Import From Booru only downloads first 100 posts

Question

Import From Booru only downloads first 100 posts

Kalidibus opened this issue a year ago · 7 comments

Kalidibus commented a year ago

Downloading from any tag with more than 100 posts won't go above 100, even when using --limit setting.

--limit works for setting it to a lower number, but not above 100.

Answer 1 · 2023-07-29T02:46:15.000Z

Kalidibus commented a year ago

Answer 2 · 2023-08-06T14:34:08.000Z

I pushed a fix to the attached branch of this issue. Can you test it with that?
When I execute the script, at least I get the correct number of posts, but I haven't run it through.

Answer 3 · 2023-08-13T13:44:43.000Z

Just tested it for myself and it worked. Fix is included in main and a patch release will be followed shortly.

Answer 4 · 2023-08-13T23:27:51.000Z

Very sorry I didn't get a chance to test this out earlier.

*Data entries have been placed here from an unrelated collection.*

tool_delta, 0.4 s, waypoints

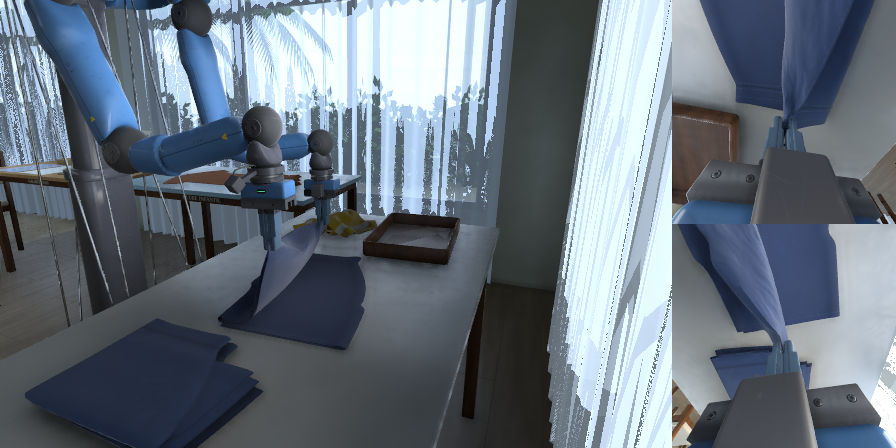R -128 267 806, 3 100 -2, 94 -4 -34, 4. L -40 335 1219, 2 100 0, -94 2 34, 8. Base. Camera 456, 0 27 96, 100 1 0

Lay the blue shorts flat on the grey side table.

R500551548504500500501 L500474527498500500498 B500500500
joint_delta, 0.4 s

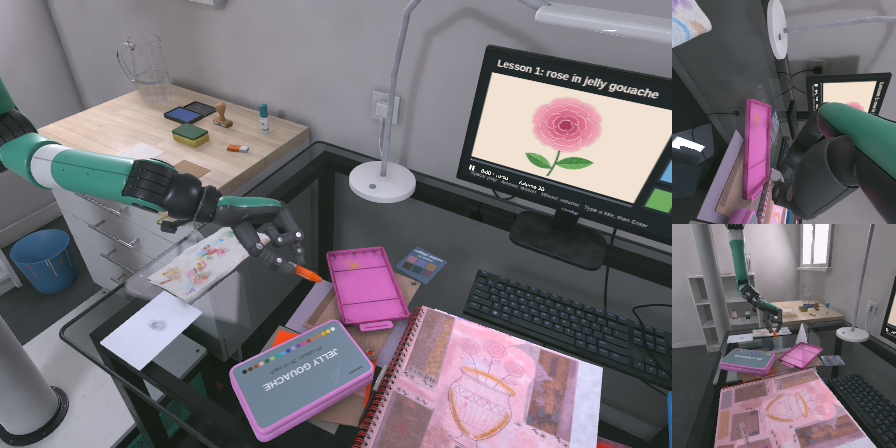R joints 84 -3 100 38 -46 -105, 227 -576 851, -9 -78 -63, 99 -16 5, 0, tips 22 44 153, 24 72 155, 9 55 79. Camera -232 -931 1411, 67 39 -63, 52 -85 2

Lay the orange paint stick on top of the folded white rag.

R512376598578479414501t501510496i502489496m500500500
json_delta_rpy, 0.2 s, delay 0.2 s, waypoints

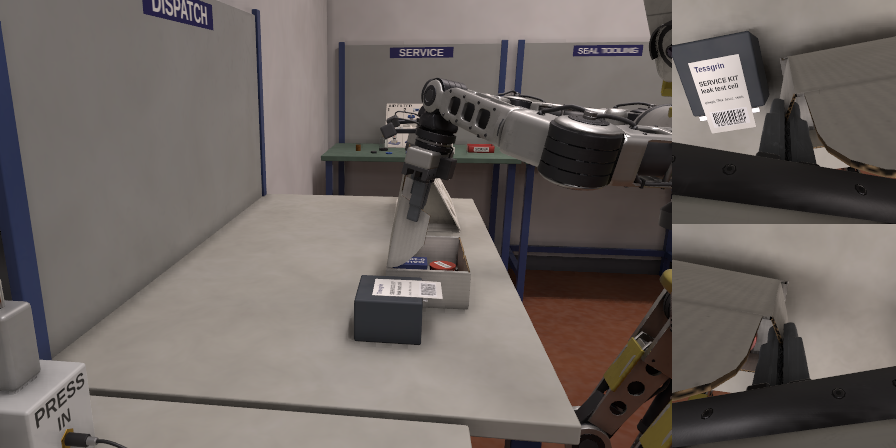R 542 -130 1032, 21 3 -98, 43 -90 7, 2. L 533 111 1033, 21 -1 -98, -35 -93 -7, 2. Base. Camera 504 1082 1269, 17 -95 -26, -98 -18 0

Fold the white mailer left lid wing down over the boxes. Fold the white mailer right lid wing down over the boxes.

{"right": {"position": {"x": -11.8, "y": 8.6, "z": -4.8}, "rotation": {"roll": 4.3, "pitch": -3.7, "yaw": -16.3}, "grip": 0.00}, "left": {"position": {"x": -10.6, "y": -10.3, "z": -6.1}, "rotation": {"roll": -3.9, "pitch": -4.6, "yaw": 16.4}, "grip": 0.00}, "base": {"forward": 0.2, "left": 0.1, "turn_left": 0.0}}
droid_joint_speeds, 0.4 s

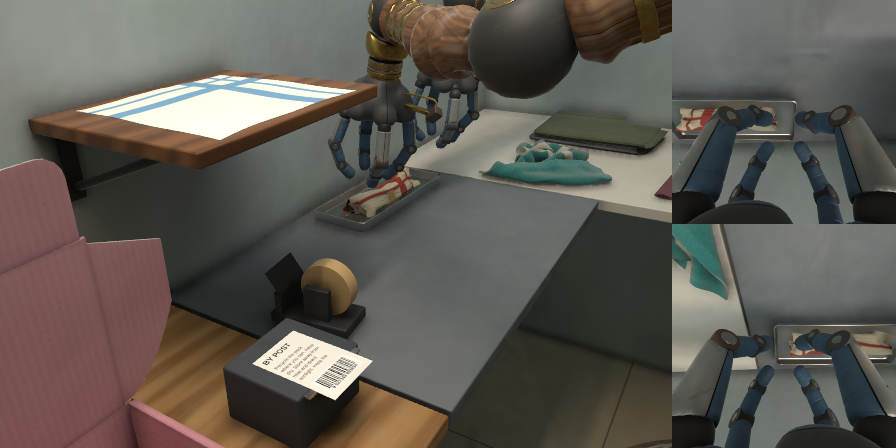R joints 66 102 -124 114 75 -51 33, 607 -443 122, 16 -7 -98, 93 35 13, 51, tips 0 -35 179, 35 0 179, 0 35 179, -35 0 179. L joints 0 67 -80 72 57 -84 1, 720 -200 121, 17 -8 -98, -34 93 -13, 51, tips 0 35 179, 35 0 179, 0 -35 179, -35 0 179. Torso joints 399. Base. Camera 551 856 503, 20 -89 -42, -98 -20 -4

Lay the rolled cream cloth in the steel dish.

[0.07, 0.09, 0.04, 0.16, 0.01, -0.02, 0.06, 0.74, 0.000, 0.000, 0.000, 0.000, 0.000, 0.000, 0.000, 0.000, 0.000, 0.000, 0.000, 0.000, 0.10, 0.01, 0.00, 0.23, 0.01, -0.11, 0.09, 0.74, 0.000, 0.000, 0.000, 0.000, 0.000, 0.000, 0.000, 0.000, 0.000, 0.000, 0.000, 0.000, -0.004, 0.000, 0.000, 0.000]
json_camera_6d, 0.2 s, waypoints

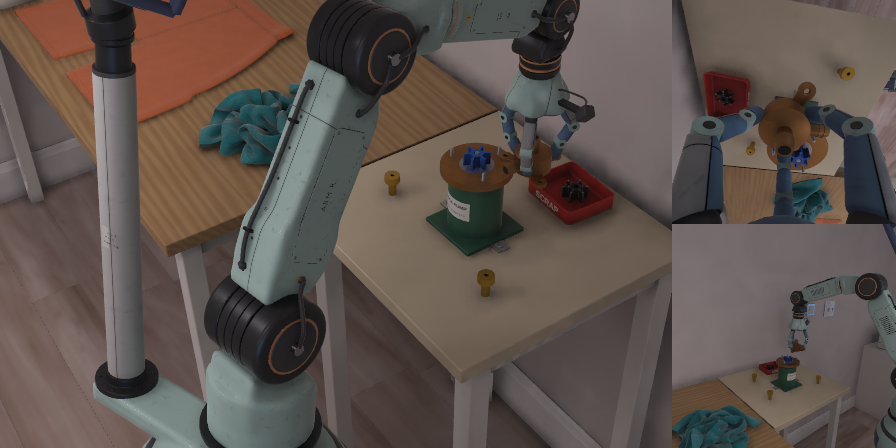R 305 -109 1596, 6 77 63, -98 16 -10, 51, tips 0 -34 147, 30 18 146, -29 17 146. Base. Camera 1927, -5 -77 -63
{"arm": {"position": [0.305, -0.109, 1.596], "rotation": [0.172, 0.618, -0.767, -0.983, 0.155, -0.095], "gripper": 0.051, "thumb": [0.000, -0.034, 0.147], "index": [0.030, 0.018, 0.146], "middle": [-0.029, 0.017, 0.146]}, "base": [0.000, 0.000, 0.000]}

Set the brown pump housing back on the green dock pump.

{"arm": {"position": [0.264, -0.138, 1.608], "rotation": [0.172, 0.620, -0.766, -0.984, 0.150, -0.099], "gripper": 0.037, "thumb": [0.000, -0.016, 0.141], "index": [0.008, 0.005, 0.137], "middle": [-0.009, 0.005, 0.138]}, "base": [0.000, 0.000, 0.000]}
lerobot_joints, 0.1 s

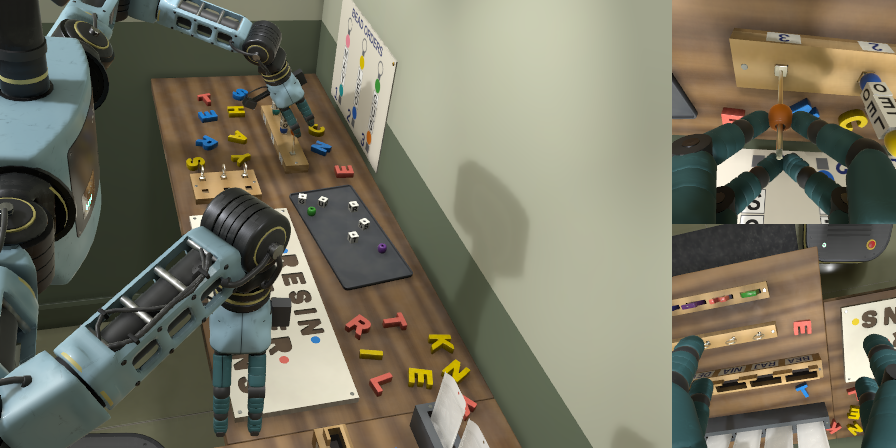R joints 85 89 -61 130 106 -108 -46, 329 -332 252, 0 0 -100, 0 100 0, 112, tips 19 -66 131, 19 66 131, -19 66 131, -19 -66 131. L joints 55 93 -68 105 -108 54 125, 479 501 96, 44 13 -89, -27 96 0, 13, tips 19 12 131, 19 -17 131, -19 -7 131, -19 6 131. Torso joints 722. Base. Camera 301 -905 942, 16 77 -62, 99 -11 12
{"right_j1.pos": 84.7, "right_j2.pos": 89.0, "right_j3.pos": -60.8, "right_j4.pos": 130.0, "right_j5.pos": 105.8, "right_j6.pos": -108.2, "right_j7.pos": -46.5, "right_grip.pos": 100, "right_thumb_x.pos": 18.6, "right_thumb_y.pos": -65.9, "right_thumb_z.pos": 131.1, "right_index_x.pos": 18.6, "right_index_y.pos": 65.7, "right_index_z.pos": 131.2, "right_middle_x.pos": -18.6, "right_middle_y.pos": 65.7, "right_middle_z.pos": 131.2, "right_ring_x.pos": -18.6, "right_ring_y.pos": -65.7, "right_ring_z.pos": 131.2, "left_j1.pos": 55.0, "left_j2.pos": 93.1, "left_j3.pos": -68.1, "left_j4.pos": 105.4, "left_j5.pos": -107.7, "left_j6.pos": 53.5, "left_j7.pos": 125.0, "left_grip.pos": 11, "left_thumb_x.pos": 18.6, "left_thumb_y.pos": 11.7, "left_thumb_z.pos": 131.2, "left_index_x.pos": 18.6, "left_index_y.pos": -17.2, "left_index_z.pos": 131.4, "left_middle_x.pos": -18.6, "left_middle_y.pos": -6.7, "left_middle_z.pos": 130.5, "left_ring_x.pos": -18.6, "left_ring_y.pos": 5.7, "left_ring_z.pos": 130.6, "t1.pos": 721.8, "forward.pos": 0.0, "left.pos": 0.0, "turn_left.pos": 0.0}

This is the behaviour I'm noticing on 0.9.2 when running "import-from-booru":

Gelbooru

Running without the --limit argument (eg import-from-booru gelbooru "masso") results in the error message below
Running with the --limit argument with a value of 100 or less (eg import-from-booru gelbooru --limit 99 "masso") results in the same error message.
Running with a --limit argument with a value of 100 or greater (eg import-from-booru gelbooru --limit 150 "masso") appears to behave normally at first, but will always return 0 posts found.

Error:
szurubooru-toolkit# import-from-booru gelbooru "masso" [INFO] [13.08.2023, 23:22:22 UTC]: Retrieving posts from gelbooru with query "masso"... [ERROR] [13.08.2023, 23:22:22 UTC] [import-from-booru.<module>]: An error has been caught in function '<module>', process 'MainProcess' (106), thread 'MainThread' (139922118998912): Traceback (most recent call last): File "/usr/local/bin/import-from-booru", line 6, in <module> sys.exit(main()) File "/szurubooru-toolkit/src/szurubooru_toolkit/scripts/import_from_booru.py", line 150, in main total_posts = next(posts) File "/szurubooru-toolkit/src/szurubooru_toolkit/utils.py", line 432, in get_posts_from_booru results = sync(booru.client.search_posts(tags=query.split()), limit=limit) File "/usr/local/lib/python3.11/functools.py", line 909, in wrapper return dispatch(args[0].__class__)(*args, **kw) TypeError: sync_co() got an unexpected keyword argument 'limit' Exception ignored in: <coroutine object Gelbooru.search_posts at 0x7f4225be3ef0> Traceback (most recent call last): File "/usr/local/lib/python3.11/warnings.py", line 537, in _warn_unawaited_coroutine warn(msg, category=RuntimeWarning, stacklevel=2, source=coro) File "/usr/local/lib/python3.11/warnings.py", line 109, in _showwarnmsg sw(msg.message, msg.category, msg.filename, msg.lineno, File "/szurubooru-toolkit/src/szurubooru_toolkit/utils.py", line 43, in ignore_decompression_bomb_warning return warnings.defaultaction(message, category, filename, lineno, file, line) ^^^^^^^^^^^^^^^^^^^^^^^^^^^^^^^^^^^^^^^^^^^^^^^^^^^^^^^^^^^^^^^^^^^^^^^ TypeError: 'str' object is not callable

Danbooru

Does not generate the errors above, and works well, but the amount of posts pulled is always different from the value of the --limit argument

Answer 5 · 2023-08-13T23:41:52.000Z

Some more strange behaviour:

Answer 6 · 2023-08-14T20:08:54.000Z

You're right, there was still some work to do. I pushed another quick to main where Danbooru (and hopefully other boorus) work just fine.

However, I've noticed that the Gelbooru module I'm using is only retrieving a maximum of 20 results instead of the usual 100. Using a limit of 100 gets ignored, using the API URL in the browser does work however. I also cannot get any results anymore, so I got probably rate limited for today.

There is still some old code in import-from-booru which probably needs rewriting, but as the import-from-url script exists, I'm kinda lazy to do any major reworks.

You can always use the import-from-url script, but yeah, the syntax is not as clean as the import-from-booru script: import-from-url [--range "1-20"] https://gelbooru.com/index.php?page=post&s=list&tags=masso

Answer 7 · 2023-12-08T02:27:25.000Z

I just tried the import-from-url script work around and yeah that works great thanks!